Le tunnel sous la Manche accueille aussi des voyageurs à bord de leur voiture ou de leur camion. Ces navettes ferroviaires constituent le trafic majoritaire de Getlink (ex-Eurotunnel), concessionnaire de l'infrastructure jusqu'en 2086.

... mais des investissements à fonds perdus...

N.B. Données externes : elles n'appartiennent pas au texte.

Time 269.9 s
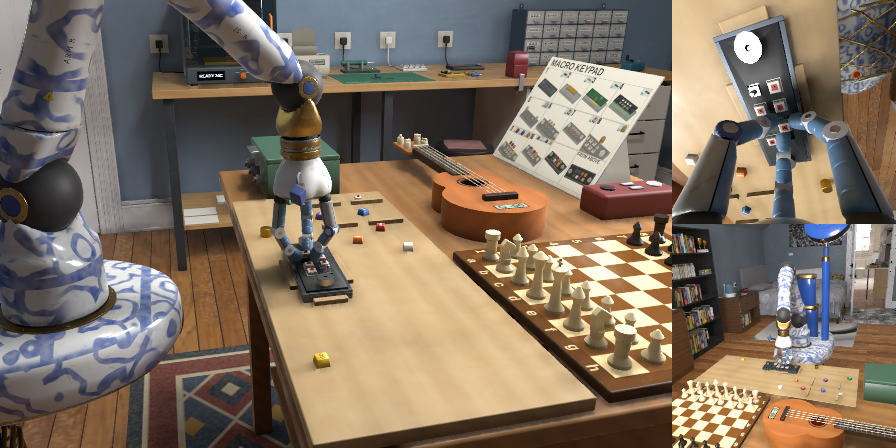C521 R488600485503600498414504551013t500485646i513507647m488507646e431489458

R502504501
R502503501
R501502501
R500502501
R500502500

Le bilan doit cependant être nuancé. A l'origine, il était prévu de développer des liaisons Eurostar vers d'autres villes du Royaume Uni (il fallait aussi ménager les provinces pour que le projet ne bénéficie pas qu'à la capitale britannique) au moyen des rames North of London (NOL), de composition réduite à 14 voitures contre 18 pour les rames Eurostar TMST. Projet abandonné, conséquence de prévisions de trafic largement surestimées, qui laissa les rames sans usage jusqu'à ce qu'elles soient d'abord engagées sur le Great North East Railwaty, puis que la SNCF n'en loue 6 pour compléter ses effectifs sur les liaisons Paris - Nord Pas de Calais (principalement Lille et Valenciennes). Il était aussi envisagé d'assurer des trains de nuit, hypothèse elle-aussi abandonnée : les voitures furent revendues à ViaRail Canada et les locomotives class92 commandées pour ces trains passèrent de nombreuses années à rouiller... avant d'être louées ou cédées à certains opérateurs en Europe centrale.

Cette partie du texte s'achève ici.